SL DDR: Still honeymooning phase
After some clarity on Sri Lanka’s domestic debt restructuring (DDR) that local banks will not be entitled to a haircut, some stakeholders were relieved but others are awaiting more pain as the process progresses.
State Finance Minister Dr. Ranjith Siyambalapitiya told Parliament on Tuesday that domestic debt will not be written off. No injustice will be done to any bank depositors, Superannuation Funds’ beneficiaries and pensioners due to domestic debt restructuring, he said.
He also said that domestic debt restructuring does not mean writing off debt. “However, it might include freezing loans or writing off interest,” he said.
Central Bank Governor Dr. Nandalal Weerasinghe in early May said that public bank deposits and the stability of the banking system will be safeguarded in any reorganisation of domestic debt.
More clarity on this is to be expected after President Ranil Wickremesinghe returns from overseas after discussing with the Paris Club members who are the ISB holders is what Shehan Semasinghe, State Minister Finance has told recently.
Samagi Jana Balawegaya MP Kabir Hashim told the Business Times that the lack of transparency in statements made by government ministers has kept the country guessing which is not good for the debt restructuring process.
The country has a domestic debt of Rs. 15 trillion (US $ 47 billion), with foreign debt totalling Rs.12.5 trillion. The major domestic lenders to the government are private and public banks (Rs.8.5 trillion) with the remainder from non-banking sources.

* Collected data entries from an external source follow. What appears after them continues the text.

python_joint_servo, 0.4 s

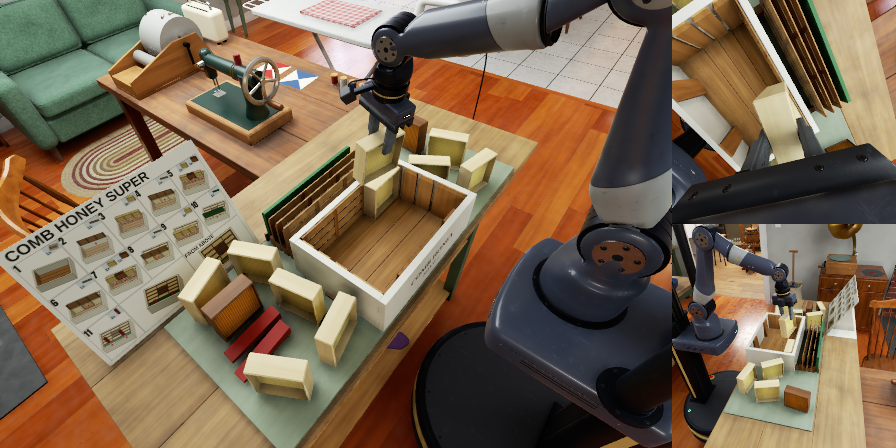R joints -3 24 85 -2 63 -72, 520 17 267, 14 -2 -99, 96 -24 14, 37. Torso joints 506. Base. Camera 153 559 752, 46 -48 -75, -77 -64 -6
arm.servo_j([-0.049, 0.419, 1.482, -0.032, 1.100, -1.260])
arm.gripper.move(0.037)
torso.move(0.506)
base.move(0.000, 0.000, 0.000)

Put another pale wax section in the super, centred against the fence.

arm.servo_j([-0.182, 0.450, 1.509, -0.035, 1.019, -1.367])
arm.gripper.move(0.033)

The Employee Provident Fund (EPF) has invested around 95 per cent of its Rs. 3.5 trillion in government securities. An economist said that this is a crucial honeymoon period for the country where it has defaulted on its international debt and awaiting debt restructuring.
Meanwhile, sources told the Business Times that about two months ago, the Central Bank (CB) had requested private bankers to send their financials to check on the status quo in the event of a DDR. They said that the CB had found out that most private banks can manage with a haircut.

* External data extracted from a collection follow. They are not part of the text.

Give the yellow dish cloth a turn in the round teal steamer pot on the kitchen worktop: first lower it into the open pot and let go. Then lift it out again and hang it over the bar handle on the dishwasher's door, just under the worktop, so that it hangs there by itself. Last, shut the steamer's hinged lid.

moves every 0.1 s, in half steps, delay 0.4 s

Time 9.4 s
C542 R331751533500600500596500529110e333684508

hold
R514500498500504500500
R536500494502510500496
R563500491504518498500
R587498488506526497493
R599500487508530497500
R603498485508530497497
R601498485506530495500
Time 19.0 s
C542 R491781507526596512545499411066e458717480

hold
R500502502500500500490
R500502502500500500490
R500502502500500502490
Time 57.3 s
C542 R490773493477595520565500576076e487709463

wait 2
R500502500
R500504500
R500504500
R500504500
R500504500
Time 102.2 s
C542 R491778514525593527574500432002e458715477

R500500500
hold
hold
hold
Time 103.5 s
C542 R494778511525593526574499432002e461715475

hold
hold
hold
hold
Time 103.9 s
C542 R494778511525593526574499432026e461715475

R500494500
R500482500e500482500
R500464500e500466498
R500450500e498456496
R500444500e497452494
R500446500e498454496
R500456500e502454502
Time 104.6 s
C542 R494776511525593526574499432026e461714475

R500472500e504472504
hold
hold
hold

Ravi Abeysuriya, Advocacy Chair / Director, CFA Society Sri Lanka told the Business Times that despite a ‘no-no’ on DDR, a maturity extension and or a coupon rate cut of bonds would be required.
“The government has said that there will not be a principal haircut on sovereign bonds which is good news for all those who have invested in government bonds. But the country has a debt sustainability requirement which can only be achieved by bringing the Gross Financing Needs (GFN) and Debt to GDP ratio to manageable levels. For this, a maturity extension and or a coupon rate cut of bonds would be required.”

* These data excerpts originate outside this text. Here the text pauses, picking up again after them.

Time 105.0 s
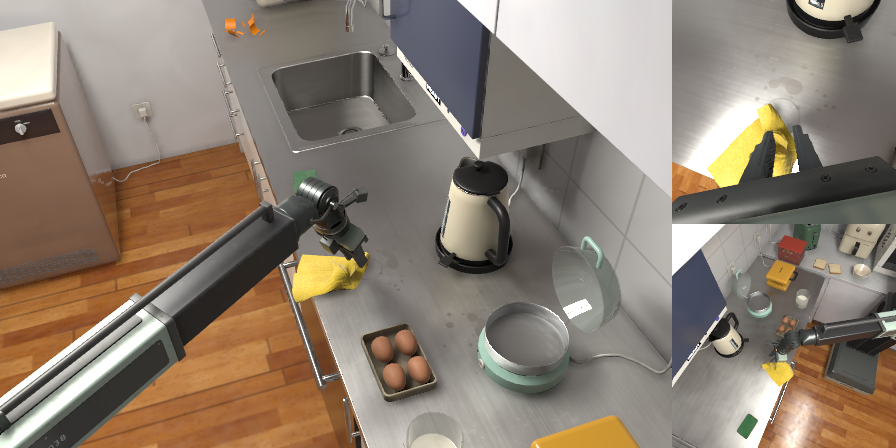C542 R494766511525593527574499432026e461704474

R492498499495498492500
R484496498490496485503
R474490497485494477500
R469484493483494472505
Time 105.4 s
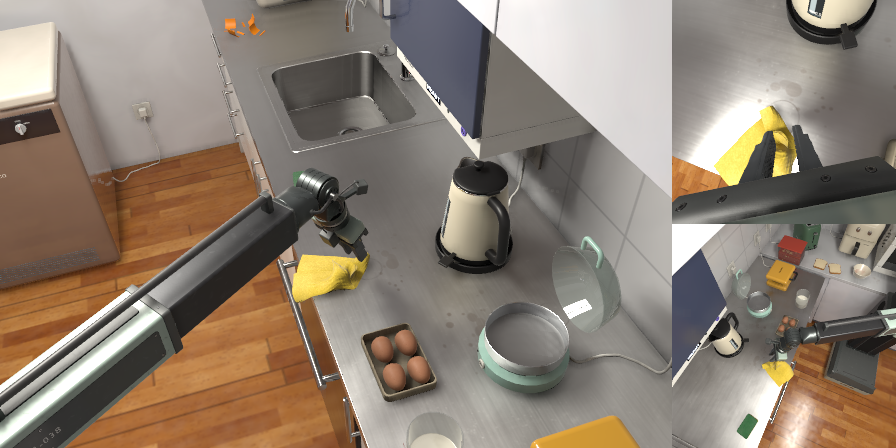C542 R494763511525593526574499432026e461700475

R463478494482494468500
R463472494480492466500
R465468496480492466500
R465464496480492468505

A senior banker said that the only way out is to soften the cushion of the cash outlays. He also pointed out that the taxes, as expected by the government, aren’t coming through. “Some MPs are also discouraging the privatisation of Sri Lanka Telecom, Lanka Hospitals etc. They are promoting restructuring the loss-making state owned enterprises. This will most likely entail a voluntary retirement scheme for the employees of these entities, and the banks will need to restructure the payment terms of loans that the entities have taken. These units will also need to sell unnecessary and underutilised assets. Somebody will have to pay along the line,” he added.